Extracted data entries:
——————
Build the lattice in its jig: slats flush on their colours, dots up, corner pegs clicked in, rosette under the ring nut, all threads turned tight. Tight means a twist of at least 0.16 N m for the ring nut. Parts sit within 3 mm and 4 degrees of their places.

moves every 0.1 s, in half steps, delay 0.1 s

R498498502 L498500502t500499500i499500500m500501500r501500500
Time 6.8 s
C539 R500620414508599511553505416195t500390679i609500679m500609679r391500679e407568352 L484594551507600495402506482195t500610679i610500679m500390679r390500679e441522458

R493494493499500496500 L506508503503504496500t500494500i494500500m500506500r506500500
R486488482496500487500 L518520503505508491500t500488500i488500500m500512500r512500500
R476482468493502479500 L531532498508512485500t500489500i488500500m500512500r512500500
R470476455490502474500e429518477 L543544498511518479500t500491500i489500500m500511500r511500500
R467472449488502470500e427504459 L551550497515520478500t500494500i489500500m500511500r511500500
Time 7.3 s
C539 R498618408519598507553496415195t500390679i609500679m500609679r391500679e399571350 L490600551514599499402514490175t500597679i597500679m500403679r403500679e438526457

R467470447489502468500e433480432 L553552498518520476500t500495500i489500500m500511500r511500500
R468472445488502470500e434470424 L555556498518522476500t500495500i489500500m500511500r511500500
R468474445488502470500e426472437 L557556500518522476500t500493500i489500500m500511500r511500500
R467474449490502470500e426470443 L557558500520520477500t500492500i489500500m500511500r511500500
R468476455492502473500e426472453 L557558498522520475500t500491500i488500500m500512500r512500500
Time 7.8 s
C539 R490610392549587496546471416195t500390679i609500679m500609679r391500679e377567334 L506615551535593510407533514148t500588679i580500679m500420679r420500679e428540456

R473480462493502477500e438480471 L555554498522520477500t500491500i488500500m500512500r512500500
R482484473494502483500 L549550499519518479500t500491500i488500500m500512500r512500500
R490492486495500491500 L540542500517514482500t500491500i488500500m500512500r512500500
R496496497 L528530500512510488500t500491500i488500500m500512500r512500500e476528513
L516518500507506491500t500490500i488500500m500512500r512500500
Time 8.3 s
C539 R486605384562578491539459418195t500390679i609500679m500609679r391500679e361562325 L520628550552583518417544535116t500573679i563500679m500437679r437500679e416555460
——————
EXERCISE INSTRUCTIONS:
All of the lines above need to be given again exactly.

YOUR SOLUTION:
Build the lattice in its jig: slats flush on their colours, dots up, corner pegs clicked in, rosette under the ring nut, all threads turned tight. Tight means a twist of at least 0.16 N m for the ring nut. Parts sit within 3 mm and 4 degrees of their places.

moves every 0.1 s, in half steps, delay 0.1 s

R498498502 L498500502t500499500i499500500m500501500r501500500
Time 6.8 s
C539 R500620414508599511553505416195t500390679i609500679m500609679r391500679e407568352 L484594551507600495402506482195t500610679i610500679m500390679r390500679e441522458

R493494493499500496500 L506508503503504496500t500494500i494500500m500506500r506500500
R486488482496500487500 L518520503505508491500t500488500i488500500m500512500r512500500
R476482468493502479500 L531532498508512485500t500489500i488500500m500512500r512500500
R470476455490502474500e429518477 L543544498511518479500t500491500i489500500m500511500r511500500
R467472449488502470500e427504459 L551550497515520478500t500494500i489500500m500511500r511500500
Time 7.3 s
C539 R498618408519598507553496415195t500390679i609500679m500609679r391500679e399571350 L490600551514599499402514490175t500597679i597500679m500403679r403500679e438526457

R467470447489502468500e433480432 L553552498518520476500t500495500i489500500m500511500r511500500
R468472445488502470500e434470424 L555556498518522476500t500495500i489500500m500511500r511500500
R468474445488502470500e426472437 L557556500518522476500t500493500i489500500m500511500r511500500
R467474449490502470500e426470443 L557558500520520477500t500492500i489500500m500511500r511500500
R468476455492502473500e426472453 L557558498522520475500t500491500i488500500m500512500r512500500
Time 7.8 s
C539 R490610392549587496546471416195t500390679i609500679m500609679r391500679e377567334 L506615551535593510407533514148t500588679i580500679m500420679r420500679e428540456

R473480462493502477500e438480471 L555554498522520477500t500491500i488500500m500512500r512500500
R482484473494502483500 L549550499519518479500t500491500i488500500m500512500r512500500
R490492486495500491500 L540542500517514482500t500491500i488500500m500512500r512500500
R496496497 L528530500512510488500t500491500i488500500m500512500r512500500e476528513
L516518500507506491500t500490500i488500500m500512500r512500500
Time 8.3 s
C539 R486605384562578491539459418195t500390679i609500679m500609679r391500679e361562325 L520628550552583518417544535116t500573679i563500679m500437679r437500679e416555460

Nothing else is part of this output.